• The Craft of Writing

    R1A - 002 | CCN: 22139

    Rhetoric of Bodily Senses

    Instructor: Kuan Hwa

    4 Units

    How does sense and sentience shape our cultural understanding? Are human senses simply innate or can they themselves be cultivated and altogether transformed by art, technology, beliefs, language, or cultural practices? In this course, we will investigate broad themes of cultural sense and sensibility in art and theories of embodiment. In this multi-sensory classroom environment, we aim to increase both textual and sensory literacy, and demonstrate our critical reading through a series of short essays and weekly writing assignments. We will read a breadth of traditional academic texts as well as visit BAMPFA and conduct close readings of artwork to practice observation and inference, and to supplement our phenomenological studies.

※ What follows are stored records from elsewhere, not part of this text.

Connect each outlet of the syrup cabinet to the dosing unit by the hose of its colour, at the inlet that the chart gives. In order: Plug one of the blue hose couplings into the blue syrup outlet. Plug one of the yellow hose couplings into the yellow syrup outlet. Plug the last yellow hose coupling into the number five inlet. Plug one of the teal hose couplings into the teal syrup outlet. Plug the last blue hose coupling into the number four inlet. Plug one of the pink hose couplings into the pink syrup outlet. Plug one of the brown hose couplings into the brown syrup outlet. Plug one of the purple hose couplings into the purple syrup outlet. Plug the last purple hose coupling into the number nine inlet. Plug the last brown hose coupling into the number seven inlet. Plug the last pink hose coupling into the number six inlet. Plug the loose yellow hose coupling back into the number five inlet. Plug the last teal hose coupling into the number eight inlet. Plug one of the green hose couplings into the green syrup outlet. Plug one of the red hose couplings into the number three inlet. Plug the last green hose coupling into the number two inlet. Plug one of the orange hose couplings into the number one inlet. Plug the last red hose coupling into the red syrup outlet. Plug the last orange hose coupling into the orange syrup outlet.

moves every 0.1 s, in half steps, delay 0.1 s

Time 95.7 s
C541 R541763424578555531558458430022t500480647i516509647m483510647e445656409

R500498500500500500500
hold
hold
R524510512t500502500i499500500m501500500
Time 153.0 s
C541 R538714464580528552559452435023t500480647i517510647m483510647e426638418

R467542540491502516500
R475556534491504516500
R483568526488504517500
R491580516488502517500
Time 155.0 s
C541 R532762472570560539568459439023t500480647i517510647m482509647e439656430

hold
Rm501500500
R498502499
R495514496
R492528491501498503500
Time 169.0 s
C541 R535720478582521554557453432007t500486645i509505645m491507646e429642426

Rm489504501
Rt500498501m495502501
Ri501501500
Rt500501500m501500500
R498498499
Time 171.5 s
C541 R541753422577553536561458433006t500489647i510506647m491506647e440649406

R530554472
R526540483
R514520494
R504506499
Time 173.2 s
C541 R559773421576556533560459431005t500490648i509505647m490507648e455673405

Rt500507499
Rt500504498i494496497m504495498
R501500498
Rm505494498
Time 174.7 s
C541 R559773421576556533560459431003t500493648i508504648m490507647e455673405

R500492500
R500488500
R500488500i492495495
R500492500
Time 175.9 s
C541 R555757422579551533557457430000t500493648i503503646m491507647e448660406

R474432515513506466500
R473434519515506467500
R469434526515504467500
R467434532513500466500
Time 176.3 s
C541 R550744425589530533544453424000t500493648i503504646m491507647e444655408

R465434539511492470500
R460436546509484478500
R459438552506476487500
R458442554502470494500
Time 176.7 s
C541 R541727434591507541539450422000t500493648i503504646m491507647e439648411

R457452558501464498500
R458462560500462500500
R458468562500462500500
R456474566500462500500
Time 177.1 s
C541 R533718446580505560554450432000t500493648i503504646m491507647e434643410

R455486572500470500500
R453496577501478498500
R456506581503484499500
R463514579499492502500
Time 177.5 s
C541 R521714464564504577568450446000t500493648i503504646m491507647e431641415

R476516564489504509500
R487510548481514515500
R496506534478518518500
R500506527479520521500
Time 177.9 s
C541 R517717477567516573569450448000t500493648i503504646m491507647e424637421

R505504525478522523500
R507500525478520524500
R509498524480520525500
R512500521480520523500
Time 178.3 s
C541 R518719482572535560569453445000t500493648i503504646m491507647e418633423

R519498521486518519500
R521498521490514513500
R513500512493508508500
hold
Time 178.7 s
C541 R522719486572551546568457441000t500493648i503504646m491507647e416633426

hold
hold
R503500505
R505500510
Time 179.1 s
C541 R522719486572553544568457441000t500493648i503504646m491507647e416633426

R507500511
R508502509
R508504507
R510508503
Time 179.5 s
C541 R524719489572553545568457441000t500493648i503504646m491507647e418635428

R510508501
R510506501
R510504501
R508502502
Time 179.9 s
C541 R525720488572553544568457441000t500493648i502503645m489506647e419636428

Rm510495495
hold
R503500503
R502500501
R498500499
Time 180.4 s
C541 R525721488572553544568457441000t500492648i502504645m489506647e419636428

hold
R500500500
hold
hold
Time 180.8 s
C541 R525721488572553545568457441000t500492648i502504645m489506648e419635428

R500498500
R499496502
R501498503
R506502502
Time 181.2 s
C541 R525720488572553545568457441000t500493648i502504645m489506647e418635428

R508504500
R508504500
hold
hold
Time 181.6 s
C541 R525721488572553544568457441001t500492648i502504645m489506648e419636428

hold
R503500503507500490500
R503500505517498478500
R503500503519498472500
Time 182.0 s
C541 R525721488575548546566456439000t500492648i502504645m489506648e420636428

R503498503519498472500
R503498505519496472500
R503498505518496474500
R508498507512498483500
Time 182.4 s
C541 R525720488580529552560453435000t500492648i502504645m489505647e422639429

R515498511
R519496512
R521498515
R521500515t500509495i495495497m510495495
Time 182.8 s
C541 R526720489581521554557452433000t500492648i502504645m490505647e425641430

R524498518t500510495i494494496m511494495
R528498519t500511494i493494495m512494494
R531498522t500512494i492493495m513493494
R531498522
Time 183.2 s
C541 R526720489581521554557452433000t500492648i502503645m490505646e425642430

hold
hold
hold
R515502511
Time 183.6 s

    Some critical questions we will confront in this class include:

    -What are the senses and how many are there? According to whom? What are the argumentative means that various writers use to identify the senses and how might these means restrict or enable their definition or even their abilities?

    -Do media and sensual objects like film or MSG correspond only to particular organs like the eye and tongue, or do they direct themselves to an integrated sensorium? How do media or sensual objects habituate the senses and therefore educate us or produce certain subjectivities and dispositions through their formal qualities and affordances?

    -What are the senses across different socio-historical, cultural, and material contexts, and why might they be construed in the way that they are?

    -If each sense is characteristically different, what specifically can be learned from each? Does sensory knowledge carry over into other forms of thought and if so in what ways?

    -What is the role of both notation and representation in sensing the world?

    Readings include short textual selections from Leonado Da Vinci, René Descartes, Friedrich von Schiller, Sigmund Freud, Walter Benjamin, Henri Bergson, Maurice Merleau-Ponty, Georg Simmel, Pierre Bourdieu, Yuasa Yasuo, J. J. Gibson, Constance Classen, Jonathan Crary, Svetlana Alpers, Arindum Dutta, Daniel HellerRoazen, David Howes, and Jacques Rancière. Contemporary artworks include selections from Meret Oppenheim, Mona Hatoum, Lorna Simpson, Christian Marclay, Bruce Nauman, Nam June Paik, Joseph Kosuth, Anish Kapoor, Nikki S. Lee, and Samira Yamin.